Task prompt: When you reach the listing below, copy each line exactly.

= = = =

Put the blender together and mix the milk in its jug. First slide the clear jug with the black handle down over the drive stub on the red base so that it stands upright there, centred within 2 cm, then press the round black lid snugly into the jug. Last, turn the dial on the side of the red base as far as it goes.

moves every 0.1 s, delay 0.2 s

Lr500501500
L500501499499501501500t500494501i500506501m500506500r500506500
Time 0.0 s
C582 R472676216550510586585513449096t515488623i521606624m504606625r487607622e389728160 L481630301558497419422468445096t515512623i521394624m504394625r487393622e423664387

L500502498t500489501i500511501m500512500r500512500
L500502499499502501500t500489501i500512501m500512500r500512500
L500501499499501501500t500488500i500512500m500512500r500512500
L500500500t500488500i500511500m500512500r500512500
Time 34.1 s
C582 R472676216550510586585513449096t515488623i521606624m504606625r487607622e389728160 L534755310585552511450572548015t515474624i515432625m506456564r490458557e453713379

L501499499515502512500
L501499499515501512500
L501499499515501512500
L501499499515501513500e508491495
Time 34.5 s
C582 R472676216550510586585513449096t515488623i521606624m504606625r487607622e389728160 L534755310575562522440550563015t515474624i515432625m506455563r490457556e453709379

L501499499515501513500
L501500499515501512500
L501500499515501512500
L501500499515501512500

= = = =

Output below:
Put the blender together and mix the milk in its jug. First slide the clear jug with the black handle down over the drive stub on the red base so that it stands upright there, centred within 2 cm, then press the round black lid snugly into the jug. Last, turn the dial on the side of the red base as far as it goes.

moves every 0.1 s, delay 0.2 s

Lr500501500
L500501499499501501500t500494501i500506501m500506500r500506500
Time 0.0 s
C582 R472676216550510586585513449096t515488623i521606624m504606625r487607622e389728160 L481630301558497419422468445096t515512623i521394624m504394625r487393622e423664387

L500502498t500489501i500511501m500512500r500512500
L500502499499502501500t500489501i500512501m500512500r500512500
L500501499499501501500t500488500i500512500m500512500r500512500
L500500500t500488500i500511500m500512500r500512500
Time 34.1 s
C582 R472676216550510586585513449096t515488623i521606624m504606625r487607622e389728160 L534755310585552511450572548015t515474624i515432625m506456564r490458557e453713379

L501499499515502512500
L501499499515501512500
L501499499515501512500
L501499499515501513500e508491495
Time 34.5 s
C582 R472676216550510586585513449096t515488623i521606624m504606625r487607622e389728160 L534755310575562522440550563015t515474624i515432625m506455563r490457556e453709379

L501499499515501513500
L501500499515501512500
L501500499515501512500
L501500499515501512500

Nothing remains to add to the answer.